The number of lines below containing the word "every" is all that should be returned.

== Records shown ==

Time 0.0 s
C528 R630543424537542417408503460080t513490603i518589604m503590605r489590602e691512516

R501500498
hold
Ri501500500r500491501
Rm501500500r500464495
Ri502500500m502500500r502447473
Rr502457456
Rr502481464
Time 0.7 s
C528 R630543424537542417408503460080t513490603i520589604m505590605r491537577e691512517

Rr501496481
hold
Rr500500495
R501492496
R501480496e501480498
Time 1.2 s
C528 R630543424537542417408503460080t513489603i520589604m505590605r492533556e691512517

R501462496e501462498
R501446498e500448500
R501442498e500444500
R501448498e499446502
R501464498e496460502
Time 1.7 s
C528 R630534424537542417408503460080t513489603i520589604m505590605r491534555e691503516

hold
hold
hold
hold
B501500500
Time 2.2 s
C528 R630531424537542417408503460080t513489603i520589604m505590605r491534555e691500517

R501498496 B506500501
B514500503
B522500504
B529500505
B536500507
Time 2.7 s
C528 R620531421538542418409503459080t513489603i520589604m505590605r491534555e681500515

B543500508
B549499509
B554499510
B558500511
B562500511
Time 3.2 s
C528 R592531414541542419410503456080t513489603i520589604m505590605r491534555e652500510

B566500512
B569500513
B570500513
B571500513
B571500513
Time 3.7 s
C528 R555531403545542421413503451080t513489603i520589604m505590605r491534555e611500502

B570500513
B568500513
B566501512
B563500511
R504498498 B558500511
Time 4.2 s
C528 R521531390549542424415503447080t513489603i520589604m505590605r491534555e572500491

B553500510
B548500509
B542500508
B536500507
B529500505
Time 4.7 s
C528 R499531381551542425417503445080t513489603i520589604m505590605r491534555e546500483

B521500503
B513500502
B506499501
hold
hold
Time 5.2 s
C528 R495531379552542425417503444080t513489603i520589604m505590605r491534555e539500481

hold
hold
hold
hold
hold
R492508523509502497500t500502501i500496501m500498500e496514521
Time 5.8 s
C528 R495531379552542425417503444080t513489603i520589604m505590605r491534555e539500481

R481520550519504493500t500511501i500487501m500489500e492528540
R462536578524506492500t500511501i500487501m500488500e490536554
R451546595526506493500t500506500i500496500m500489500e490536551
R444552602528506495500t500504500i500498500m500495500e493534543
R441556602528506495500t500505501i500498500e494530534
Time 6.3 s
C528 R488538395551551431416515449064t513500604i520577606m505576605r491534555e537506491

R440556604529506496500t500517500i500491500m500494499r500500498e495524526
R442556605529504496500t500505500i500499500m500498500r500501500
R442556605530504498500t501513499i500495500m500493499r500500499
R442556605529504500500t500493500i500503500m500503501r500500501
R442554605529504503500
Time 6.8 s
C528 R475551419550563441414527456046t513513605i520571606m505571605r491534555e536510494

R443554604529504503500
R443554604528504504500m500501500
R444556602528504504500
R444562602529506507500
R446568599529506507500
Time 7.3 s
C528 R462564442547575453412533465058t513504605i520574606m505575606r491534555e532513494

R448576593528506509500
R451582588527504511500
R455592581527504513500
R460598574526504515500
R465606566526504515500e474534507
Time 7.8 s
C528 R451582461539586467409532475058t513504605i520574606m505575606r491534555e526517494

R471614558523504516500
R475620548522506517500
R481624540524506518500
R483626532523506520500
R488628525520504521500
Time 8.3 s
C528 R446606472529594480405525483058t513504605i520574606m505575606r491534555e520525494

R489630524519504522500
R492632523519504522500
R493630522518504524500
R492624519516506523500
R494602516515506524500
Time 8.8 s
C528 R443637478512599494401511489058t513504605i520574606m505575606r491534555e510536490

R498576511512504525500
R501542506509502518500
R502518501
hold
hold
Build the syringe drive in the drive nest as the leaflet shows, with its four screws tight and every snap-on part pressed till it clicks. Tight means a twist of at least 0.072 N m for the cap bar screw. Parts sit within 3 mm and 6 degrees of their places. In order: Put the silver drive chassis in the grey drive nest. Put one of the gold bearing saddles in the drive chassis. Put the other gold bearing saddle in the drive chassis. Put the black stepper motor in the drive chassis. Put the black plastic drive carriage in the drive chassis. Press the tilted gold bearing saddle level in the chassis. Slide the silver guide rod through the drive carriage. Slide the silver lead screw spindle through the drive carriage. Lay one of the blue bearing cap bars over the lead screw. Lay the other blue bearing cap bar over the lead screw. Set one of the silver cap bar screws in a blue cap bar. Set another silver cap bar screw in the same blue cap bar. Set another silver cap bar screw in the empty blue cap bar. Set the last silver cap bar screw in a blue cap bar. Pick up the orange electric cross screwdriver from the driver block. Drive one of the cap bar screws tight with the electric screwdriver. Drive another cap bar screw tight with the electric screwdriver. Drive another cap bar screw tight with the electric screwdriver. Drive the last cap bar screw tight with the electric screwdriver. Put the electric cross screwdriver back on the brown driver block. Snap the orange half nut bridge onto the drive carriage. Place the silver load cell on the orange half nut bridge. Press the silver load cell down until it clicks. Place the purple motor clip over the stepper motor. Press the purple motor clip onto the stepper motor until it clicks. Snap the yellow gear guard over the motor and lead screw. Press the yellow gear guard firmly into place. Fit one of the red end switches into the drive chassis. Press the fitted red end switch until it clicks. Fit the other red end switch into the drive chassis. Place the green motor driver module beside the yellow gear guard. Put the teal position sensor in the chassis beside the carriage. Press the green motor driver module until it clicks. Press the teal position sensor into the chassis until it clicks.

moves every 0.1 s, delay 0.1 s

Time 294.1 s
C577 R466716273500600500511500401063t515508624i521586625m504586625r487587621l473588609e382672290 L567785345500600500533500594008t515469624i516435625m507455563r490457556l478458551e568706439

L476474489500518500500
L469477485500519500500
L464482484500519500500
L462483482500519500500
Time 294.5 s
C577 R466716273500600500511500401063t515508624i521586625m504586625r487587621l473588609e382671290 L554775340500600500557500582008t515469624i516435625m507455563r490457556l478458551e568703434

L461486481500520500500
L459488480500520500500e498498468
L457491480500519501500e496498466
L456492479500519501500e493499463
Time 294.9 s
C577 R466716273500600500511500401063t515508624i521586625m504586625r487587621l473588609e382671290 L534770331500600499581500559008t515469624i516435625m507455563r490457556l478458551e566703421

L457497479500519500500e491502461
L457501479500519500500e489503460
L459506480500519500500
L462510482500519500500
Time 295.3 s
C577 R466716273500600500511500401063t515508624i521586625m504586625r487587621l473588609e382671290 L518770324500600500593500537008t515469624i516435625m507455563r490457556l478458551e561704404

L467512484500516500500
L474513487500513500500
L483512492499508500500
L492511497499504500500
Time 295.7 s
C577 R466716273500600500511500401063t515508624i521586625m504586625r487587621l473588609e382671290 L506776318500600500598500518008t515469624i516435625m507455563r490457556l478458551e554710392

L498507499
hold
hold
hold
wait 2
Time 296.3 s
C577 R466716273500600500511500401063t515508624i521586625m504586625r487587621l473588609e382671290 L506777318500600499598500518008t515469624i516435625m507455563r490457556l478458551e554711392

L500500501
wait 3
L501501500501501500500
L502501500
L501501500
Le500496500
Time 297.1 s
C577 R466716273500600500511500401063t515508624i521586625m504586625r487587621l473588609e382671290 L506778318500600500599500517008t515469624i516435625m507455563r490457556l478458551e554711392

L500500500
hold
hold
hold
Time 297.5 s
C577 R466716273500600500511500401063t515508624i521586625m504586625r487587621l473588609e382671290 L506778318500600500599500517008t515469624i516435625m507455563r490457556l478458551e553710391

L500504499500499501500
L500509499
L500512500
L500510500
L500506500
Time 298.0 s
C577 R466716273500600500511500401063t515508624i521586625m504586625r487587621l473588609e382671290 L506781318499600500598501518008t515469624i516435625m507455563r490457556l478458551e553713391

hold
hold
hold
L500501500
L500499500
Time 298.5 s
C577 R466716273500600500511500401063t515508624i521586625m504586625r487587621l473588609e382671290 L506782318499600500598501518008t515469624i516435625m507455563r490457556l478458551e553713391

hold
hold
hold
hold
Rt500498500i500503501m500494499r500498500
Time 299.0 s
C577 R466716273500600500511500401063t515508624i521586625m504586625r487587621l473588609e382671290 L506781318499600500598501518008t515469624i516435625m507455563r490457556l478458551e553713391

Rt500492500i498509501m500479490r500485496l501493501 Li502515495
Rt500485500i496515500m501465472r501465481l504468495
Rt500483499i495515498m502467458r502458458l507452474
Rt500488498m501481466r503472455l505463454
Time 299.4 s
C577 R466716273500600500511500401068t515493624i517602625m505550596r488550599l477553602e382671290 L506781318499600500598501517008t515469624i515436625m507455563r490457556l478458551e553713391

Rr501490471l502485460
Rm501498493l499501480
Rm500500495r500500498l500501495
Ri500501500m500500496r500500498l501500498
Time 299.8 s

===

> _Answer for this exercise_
2